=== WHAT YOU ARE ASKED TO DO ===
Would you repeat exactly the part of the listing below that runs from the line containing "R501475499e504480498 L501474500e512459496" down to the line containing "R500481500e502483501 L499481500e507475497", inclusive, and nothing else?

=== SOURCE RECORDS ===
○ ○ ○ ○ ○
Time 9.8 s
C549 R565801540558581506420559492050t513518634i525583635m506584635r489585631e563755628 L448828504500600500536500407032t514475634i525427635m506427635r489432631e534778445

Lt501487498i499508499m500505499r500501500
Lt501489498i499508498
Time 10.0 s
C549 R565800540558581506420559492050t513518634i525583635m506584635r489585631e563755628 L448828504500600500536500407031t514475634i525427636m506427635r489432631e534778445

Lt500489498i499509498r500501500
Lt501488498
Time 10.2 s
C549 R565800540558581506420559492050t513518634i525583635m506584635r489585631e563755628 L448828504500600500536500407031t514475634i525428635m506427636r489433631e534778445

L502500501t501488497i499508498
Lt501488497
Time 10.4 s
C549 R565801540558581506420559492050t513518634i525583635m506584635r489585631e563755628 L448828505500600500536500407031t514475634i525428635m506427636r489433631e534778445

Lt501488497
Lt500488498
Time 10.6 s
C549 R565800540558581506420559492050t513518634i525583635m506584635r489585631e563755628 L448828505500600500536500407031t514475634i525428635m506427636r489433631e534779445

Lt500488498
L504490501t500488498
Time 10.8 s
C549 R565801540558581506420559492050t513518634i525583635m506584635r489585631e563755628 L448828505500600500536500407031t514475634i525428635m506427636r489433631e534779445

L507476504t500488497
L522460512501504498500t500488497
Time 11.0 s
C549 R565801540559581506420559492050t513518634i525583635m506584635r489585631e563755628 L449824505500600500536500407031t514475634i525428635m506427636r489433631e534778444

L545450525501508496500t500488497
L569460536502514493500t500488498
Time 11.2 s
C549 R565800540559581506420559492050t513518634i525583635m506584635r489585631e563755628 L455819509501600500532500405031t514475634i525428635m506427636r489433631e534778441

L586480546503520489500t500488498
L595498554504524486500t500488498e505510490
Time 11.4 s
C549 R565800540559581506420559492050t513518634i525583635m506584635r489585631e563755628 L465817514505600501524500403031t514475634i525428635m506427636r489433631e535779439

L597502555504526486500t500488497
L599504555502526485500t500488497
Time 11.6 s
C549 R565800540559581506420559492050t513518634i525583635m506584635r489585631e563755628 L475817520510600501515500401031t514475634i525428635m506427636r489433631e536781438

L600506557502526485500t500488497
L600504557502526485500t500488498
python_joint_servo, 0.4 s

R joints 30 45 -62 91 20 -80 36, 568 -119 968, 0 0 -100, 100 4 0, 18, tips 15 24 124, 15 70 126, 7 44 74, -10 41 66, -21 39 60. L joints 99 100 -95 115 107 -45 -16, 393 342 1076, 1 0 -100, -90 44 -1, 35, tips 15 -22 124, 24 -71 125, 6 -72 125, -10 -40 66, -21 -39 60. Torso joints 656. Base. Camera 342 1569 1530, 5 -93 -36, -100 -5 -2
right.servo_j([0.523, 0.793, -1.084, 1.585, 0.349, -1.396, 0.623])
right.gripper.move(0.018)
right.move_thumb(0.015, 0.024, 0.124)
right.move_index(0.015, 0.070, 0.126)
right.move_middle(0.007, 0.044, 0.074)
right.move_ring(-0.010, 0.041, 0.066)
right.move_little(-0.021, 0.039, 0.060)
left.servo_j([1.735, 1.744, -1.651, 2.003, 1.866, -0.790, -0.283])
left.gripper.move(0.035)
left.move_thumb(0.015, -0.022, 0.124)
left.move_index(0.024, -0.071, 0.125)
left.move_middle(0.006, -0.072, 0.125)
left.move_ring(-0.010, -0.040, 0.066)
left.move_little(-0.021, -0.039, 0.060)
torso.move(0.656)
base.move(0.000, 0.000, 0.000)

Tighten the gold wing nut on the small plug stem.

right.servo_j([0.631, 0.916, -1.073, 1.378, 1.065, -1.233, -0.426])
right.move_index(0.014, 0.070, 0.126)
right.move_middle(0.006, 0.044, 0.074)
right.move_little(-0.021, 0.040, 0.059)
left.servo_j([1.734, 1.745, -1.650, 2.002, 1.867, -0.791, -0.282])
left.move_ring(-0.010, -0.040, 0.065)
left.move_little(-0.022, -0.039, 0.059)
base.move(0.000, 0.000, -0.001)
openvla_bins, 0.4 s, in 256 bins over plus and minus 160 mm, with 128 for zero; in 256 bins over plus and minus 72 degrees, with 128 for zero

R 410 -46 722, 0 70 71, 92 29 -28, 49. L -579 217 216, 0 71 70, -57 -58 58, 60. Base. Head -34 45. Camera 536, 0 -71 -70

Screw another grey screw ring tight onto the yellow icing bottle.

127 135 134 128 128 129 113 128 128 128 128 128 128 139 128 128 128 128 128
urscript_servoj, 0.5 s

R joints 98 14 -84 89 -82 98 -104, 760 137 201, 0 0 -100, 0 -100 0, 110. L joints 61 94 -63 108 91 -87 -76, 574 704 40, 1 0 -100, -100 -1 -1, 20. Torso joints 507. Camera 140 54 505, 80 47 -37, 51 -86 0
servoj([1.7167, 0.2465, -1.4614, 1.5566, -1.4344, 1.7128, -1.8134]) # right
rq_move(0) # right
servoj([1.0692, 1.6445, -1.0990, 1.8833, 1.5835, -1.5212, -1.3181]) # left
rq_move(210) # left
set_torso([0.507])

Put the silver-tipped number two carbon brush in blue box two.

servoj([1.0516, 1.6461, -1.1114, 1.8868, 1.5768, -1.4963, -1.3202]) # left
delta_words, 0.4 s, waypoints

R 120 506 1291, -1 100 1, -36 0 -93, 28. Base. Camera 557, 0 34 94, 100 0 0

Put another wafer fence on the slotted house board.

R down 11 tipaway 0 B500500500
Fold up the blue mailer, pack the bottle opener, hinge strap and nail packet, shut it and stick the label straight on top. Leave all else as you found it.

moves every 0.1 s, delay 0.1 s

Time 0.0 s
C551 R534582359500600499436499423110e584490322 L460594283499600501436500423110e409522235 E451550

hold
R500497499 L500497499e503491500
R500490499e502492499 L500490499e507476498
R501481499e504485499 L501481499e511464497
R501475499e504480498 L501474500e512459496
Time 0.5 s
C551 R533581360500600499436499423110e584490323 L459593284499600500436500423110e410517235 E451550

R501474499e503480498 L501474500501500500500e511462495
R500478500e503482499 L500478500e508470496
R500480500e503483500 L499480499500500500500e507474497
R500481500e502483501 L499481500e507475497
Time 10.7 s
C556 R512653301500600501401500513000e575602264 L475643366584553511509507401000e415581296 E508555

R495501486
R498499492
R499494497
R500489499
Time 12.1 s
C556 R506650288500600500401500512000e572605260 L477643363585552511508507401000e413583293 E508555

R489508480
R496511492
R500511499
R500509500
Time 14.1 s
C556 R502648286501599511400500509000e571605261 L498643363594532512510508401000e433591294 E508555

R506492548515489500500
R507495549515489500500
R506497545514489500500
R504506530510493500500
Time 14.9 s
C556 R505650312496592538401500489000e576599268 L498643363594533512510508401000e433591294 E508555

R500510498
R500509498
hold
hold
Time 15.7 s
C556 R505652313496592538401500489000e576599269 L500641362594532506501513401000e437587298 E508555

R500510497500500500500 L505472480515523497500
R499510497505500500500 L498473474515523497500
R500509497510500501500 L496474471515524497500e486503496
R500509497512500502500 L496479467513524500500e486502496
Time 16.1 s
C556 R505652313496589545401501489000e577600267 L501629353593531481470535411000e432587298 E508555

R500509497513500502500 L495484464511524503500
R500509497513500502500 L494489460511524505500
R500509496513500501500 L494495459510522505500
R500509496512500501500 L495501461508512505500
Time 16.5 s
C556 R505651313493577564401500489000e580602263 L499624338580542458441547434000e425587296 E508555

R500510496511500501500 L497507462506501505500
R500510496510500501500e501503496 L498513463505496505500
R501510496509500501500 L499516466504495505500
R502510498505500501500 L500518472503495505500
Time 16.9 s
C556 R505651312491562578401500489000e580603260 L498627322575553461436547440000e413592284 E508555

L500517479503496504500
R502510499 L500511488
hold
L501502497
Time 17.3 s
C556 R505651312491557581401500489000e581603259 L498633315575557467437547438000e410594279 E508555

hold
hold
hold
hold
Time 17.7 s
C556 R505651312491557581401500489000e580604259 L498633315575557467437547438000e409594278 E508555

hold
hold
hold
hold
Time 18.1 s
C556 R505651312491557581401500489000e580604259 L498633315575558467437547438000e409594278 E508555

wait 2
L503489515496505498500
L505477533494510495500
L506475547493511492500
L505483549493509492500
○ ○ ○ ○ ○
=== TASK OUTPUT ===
R501475499e504480498 L501474500e512459496
Time 0.5 s
C551 R533581360500600499436499423110e584490323 L459593284499600500436500423110e410517235 E451550

R501474499e503480498 L501474500501500500500e511462495
R500478500e503482499 L500478500e508470496
R500480500e503483500 L499480499500500500500e507474497
R500481500e502483501 L499481500e507475497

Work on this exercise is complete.